Daring to Look Dorothea Langes Photographs and Reports from the Field – Save 34% Today!
Why Buy A Daring to Look Dorothea Langes Photographs and Reports from the Field?
Daring to Look presents never-before-published photos and captions from Dorothea Lange’s fieldwork in California, the Pacific Northwest, and North Carolina during 1939. Lange’s images of squatter camps, benighted farmers, and stark landscapes are stunning, and her captions—which range from simple explanations of settings to historical notes and biographical sketches—add unexpected depth, bringing her subjects and their struggles unforgettably to life, often in their own words.
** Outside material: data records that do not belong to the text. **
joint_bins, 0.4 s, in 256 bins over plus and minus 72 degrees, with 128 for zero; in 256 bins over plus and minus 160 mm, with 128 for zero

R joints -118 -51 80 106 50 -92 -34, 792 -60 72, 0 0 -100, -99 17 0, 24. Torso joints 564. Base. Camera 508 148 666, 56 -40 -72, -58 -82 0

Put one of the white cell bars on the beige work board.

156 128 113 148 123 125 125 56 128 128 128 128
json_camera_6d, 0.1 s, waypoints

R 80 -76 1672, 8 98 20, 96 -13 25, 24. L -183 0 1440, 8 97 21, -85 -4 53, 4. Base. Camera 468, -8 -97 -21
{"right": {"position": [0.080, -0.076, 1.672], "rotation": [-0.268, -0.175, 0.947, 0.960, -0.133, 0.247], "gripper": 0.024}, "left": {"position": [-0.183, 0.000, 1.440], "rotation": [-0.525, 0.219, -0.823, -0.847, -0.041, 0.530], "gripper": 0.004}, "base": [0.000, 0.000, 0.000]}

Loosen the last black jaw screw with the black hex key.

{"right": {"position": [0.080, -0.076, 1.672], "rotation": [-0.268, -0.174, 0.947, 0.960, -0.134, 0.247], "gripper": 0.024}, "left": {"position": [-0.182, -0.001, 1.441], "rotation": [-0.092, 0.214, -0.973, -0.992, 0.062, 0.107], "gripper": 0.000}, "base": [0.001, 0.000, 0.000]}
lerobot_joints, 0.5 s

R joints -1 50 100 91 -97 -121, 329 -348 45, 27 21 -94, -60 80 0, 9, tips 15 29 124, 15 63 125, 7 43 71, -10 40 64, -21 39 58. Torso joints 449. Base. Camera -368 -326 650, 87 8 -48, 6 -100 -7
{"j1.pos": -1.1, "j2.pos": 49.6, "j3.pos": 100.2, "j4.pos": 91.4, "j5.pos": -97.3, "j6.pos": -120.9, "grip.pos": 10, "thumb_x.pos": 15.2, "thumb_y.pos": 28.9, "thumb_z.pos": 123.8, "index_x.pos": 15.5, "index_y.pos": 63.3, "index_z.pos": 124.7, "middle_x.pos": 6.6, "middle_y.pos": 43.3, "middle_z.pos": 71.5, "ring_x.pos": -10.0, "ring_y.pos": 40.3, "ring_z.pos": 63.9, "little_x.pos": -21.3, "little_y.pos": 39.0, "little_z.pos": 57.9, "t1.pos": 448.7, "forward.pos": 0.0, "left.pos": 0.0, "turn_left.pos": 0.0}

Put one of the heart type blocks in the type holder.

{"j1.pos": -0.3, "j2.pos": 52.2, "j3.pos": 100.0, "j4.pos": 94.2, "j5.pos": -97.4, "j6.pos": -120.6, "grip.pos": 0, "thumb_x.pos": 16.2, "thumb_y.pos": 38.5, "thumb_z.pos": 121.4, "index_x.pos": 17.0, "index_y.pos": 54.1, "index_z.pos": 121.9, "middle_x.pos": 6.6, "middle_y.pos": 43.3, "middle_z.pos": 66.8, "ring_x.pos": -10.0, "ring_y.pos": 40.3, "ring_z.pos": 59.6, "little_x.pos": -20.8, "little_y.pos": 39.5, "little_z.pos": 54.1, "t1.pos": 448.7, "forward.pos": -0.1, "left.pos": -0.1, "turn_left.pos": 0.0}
When Lange was dismissed from the Farm Security Administration at the end of 1939, these photos and field notes were consigned to archives, where they languished, rarely seen. With Daring to Look, Anne Whiston Spirn not only returns them to the public eye, but sets them in the context of Lange’s pioneering life, work, and struggle for critical recognition—firmly placing Lange in her rightful position at the forefront of American photography.
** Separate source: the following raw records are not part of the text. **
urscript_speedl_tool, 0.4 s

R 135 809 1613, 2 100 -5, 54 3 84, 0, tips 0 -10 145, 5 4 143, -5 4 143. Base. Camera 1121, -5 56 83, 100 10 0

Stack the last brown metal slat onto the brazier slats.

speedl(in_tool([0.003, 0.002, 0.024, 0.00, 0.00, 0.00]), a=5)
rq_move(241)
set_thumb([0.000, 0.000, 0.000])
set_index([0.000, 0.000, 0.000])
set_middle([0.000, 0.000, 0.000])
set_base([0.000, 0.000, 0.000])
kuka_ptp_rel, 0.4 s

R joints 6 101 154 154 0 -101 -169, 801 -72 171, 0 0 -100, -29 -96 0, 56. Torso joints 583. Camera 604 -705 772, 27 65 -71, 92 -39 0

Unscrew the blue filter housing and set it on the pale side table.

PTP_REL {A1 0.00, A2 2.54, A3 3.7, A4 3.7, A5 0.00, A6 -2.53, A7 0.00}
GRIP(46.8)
“A thoughtful and meticulously researched account of Lange’s career. . . . Spirn, a photographer herself, traces Lange’s path, visiting her locations and subjects in a fascinating series of ‘then and now’ shots.”—Publishers Weekly
“Dorothea Lange has long been regarded as one of the most brilliant photographic witnesses we have ever had to the peoples and landscapes of America, but until now no one has fully appreciated the richness with which she wove images together with words to convey her insights about this nation. We are lucky indeed that Anne Whiston Spirn, herself a gifted photographer and writer, has now recovered Lange’s field notes and woven them into a rich tapestry of texts and images to help us reflect anew on Lange’s extraordinary body of work.”—William Cronon, author of Nature’s Metropolis
Over 3 Five Star Customer Reviews On Amazon!
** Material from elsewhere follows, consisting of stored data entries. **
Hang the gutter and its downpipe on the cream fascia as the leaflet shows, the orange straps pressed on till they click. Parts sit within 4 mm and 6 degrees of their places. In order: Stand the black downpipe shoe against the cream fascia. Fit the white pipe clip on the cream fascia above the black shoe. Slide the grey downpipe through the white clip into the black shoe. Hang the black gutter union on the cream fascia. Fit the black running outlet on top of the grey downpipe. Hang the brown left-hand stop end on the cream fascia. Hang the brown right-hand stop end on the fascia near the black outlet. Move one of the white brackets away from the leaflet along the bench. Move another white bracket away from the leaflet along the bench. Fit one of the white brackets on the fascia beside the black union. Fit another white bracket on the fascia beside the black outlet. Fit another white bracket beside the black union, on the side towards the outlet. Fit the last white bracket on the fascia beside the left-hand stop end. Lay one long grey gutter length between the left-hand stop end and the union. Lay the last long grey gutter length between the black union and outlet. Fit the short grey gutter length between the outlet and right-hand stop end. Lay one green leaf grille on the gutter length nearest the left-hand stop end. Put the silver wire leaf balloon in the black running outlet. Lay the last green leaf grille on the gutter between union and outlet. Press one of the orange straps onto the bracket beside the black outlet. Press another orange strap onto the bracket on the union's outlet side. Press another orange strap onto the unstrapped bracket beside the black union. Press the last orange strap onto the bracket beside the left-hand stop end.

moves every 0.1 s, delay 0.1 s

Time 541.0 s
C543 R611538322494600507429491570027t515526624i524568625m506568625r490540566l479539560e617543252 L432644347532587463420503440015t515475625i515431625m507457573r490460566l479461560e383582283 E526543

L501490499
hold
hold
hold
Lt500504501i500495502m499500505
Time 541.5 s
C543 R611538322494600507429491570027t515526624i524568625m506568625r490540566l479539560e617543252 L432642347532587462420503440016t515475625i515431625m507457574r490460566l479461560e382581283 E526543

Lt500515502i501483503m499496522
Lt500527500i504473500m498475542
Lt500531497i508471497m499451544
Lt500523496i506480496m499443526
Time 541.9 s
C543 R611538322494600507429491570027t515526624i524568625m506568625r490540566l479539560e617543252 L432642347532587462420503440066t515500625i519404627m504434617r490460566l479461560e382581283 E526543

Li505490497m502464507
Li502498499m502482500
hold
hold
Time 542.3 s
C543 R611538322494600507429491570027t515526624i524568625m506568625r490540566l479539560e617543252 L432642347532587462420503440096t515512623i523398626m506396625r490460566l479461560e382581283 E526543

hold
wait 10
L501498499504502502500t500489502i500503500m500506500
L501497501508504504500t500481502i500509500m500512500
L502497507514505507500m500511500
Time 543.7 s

Rare combination of pen and image
Anne Spirn’s latest book is really quite outstanding. She combines the clear eye of a superlative photographer (her own) to write in limpid prose about the clear eye and conscience of another (Dorothea Lange’s). This is not just a meta-documentary, a documentary of a documentary, it is also an examination of the changes that have been wrought in the United States over the last two to three generations, in the physical landscape, in the socio-economy, and in our moral landscape. Lange represented in her photographs some of the critical ironies in the fabric of America – the high mindedness of the WPA program, the debilitating material poverty of her subjects and equally, a spiritual nobility as revealed in the images and her notes. Lange herself, her photographs and the vast subject matter she made her essay are little known in the new generation. Anne Spirn has done the next generation a great service in tilling this soil anew.
Daring to Look: Dorothea Lange’s Photographs and Reports from the Field
As someone who used iconic Lange photos in my American Studies classes for years, this book in one I wish I had had BEFORE I retired last year! Their are photos I hadn’t seen, in areas I didn’t know she worked and, most importantly, her ‘reports from the field’. These notes and extended captions give tremendous background to the photos and would be very interesting to students.